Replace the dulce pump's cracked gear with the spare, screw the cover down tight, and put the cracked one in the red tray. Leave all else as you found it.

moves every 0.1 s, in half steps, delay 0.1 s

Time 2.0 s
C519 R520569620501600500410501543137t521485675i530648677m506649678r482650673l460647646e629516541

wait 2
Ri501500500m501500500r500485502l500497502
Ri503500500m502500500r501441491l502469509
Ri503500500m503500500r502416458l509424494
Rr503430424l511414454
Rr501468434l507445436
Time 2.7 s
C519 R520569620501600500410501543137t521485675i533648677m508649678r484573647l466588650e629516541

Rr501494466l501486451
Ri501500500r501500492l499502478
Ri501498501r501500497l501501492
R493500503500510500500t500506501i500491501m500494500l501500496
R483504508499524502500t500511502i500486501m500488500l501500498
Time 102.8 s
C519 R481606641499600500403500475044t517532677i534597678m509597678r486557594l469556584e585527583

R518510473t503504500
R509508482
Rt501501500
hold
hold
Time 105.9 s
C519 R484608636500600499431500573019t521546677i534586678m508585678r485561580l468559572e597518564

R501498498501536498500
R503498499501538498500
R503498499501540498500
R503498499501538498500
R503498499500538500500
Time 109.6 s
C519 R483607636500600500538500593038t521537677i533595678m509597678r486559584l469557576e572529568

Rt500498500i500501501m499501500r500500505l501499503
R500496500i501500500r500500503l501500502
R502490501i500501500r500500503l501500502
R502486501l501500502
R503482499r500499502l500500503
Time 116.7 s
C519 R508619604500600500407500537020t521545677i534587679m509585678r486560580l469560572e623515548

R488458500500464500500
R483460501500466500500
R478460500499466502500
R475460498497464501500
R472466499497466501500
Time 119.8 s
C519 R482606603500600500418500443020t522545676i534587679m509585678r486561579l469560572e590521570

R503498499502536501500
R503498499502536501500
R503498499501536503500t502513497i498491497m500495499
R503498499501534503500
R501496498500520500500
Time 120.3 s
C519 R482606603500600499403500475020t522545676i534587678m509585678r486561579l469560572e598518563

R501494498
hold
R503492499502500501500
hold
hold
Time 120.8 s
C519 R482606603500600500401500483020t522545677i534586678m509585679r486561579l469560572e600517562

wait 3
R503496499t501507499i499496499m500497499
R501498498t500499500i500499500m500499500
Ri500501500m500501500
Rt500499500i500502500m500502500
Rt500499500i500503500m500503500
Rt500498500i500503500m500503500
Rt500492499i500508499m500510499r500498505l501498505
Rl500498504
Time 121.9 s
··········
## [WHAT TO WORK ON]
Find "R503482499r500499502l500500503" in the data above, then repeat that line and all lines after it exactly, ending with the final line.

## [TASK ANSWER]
R503482499r500499502l500500503
Time 116.7 s
C519 R508619604500600500407500537020t521545677i534587679m509585678r486560580l469560572e623515548

R488458500500464500500
R483460501500466500500
R478460500499466502500
R475460498497464501500
R472466499497466501500
Time 119.8 s
C519 R482606603500600500418500443020t522545676i534587679m509585678r486561579l469560572e590521570

R503498499502536501500
R503498499502536501500
R503498499501536503500t502513497i498491497m500495499
R503498499501534503500
R501496498500520500500
Time 120.3 s
C519 R482606603500600499403500475020t522545676i534587678m509585678r486561579l469560572e598518563

R501494498
hold
R503492499502500501500
hold
hold
Time 120.8 s
C519 R482606603500600500401500483020t522545677i534586678m509585679r486561579l469560572e600517562

wait 3
R503496499t501507499i499496499m500497499
R501498498t500499500i500499500m500499500
Ri500501500m500501500
Rt500499500i500502500m500502500
Rt500499500i500503500m500503500
Rt500498500i500503500m500503500
Rt500492499i500508499m500510499r500498505l501498505
Rl500498504
Time 121.9 s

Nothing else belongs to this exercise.